«Здесь шахт копры, породы глыбы, конвоя палец – на курке… А вы ноктюрн сыграть смогли бы в утробе штрека на кирке?» Невооружённым глазом видна истинная поэтичность этих строчек. Но многие ли ответят, кто их автор (особенно сегодня)? Увы! Да, поэт, если применить метафору обожаемого им Маяковского, и сам, как я понял, не очень-то верил, что когда-нибудь обнаружатся «железки строк», ему принадлежащие. Им, как поэтом, заброшенным в казахстанские дебри, мало кто интересовался: «Пишу я стихи. От стихов – ни мышиного писка: застыли, тихи, только в копиях машинописных». Уже поседевший и «придавленный всякими болячками», он прислал мне горестные, угловатые строки, резанувшие по сердцу не одного меня безысходным предощущением: «Никого не кляну, покаяний не жду. Неприкаянный, окаянный, я пишу это всё в девяностом году, неопознанный нуль безымянный». Он ничуть не ошибался в том, что никто перед ним и не собирался каяться, но был совершенно несправедлив в оценке своего литературного дарования и всего созданного им в поэзии и в прозе. Помню, как я читал и Александру Межирову, и Владимиру Соколову его стихотворение «Перед боем», датированное маем 1942 года и возникшее на Северо-Западном фронте, с такой концовкой: «Я присяги своей не нарушу. И не буду растяпой в бою. Ты поверь, старшина: я не струшу! Только я перед боем не пью». Их оценка была очень высокой. «Чьё это?» – спросили они. И я ответил:
– Юрия Грунина.
Он прислал мне из Джезказгана небольшую свою книгу «Спина земли», изданную крохотным тиражом в Астане (1999. Алем). На последней странице бумажной обложки книги – его портрет. Взгляд исподлобья, твёрдый, исполненный мудрости и неиссякаемой, вечной печали, углублённый в себя, не столько в будущее, сколько в своё прошлое, сравнимое во многом с кругами ада; его крутой лоб пересекает не морщина, а колючая проволока. В книге на титульном листе – автограф, где, кроме комплиментарных слов, воспроизводить которые нет никакого смысла, было сказано: «…моему дорогому „джезказганскому земляку“ с бесконечной симпатией. Юрий Грунин». Чтобы повести речь о Юрии Васильевиче, чей облик и чьё творчество просто потрясли меня, нужно ответить на вопрос: почему «джезказганскому земляку»? Для этого вернусь в июль 1941 года.

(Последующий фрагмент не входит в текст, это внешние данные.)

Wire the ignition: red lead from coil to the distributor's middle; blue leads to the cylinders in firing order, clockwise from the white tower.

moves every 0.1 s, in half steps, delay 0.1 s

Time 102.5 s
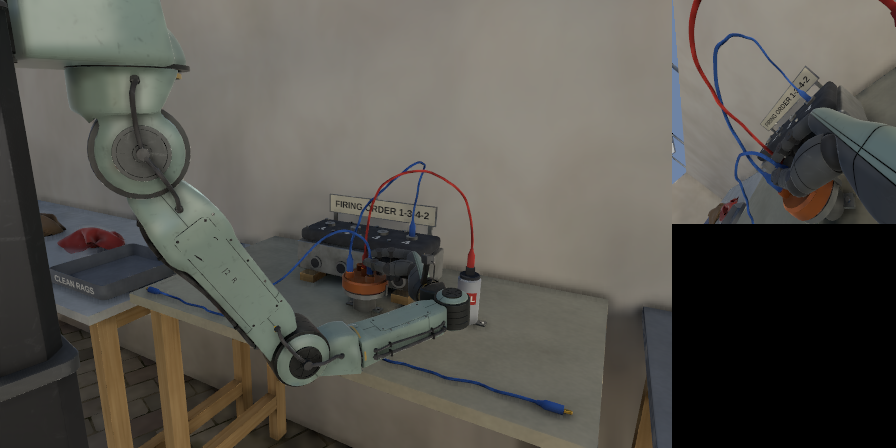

И начну я, пожалуй, с того дня, когда за мной в школу, во дворе которой уже было выкопано бомбоубежище, весело обживавшееся на переменках ребятнёй, чуть ли не прибежал мой отец, совсем не по-обычному растерянный и бледный. Он – неслыханное дело – вошёл прямо в класс в своей железнодорожной фуражке, даже не поздоровался с учительницей и велел мне:
– Давай собирайся. Побыстрее.
Он, не переставая, отирал рукавом пот с лица.

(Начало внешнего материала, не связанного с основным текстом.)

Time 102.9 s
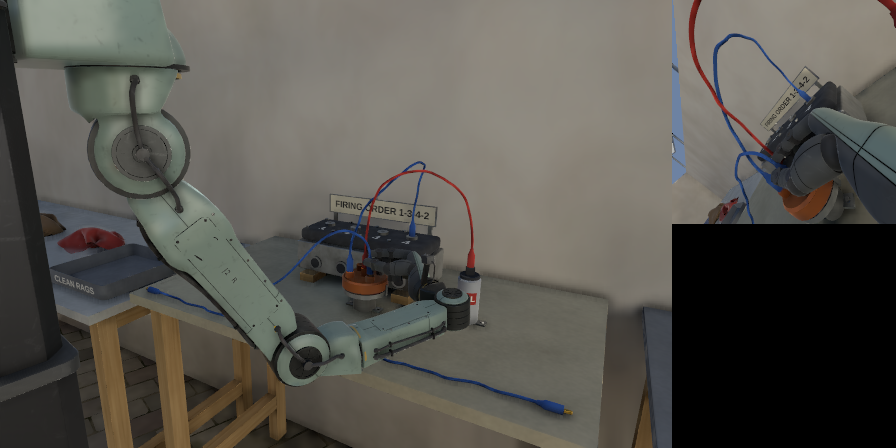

Мы жили тогда в Артёмовске (местные жители, особенно пожилые, называли его по-старому, по-дореволюционному – Бахмут), на Ворошиловской, почти сплошь одноэтажной, пыльной и начисто лишённой садов и скверов в отличие от большинства других улиц. От школы к нам – пять минут ходу, не больше. Отец, пока мы шли, сказал, что, как стало ему сегодня известно, наши родичи в Харькове погибли во время бомбёжки, и вообще там множество людей погибло. Я ездил к этим родичам в прошлом году на три дня; они работали на окраинном ХТЗ (тракторном заводе), искренне удивлялись моей наивной местечковости, часто, к моему удовольствию, катали меня на «своём» трамвае (кстати, трамвайные трёхкопеечные билетики я хранил как редкость в альбоме для марок).
С первого дня войны мы, не сговариваясь, выходили во двор в сумерках и, бывало, вслушивались, как немецкие самолёты, гудя в ночи, не спеша, будто куражась, двигались в сторону Никитовки и Горловки, где было очень много шахт и заводов, и вслед за тем на горизонте в темени вспыхивало в разных местах зловещее, пугающее пламя. Эхо взрывов к нам не доносилось.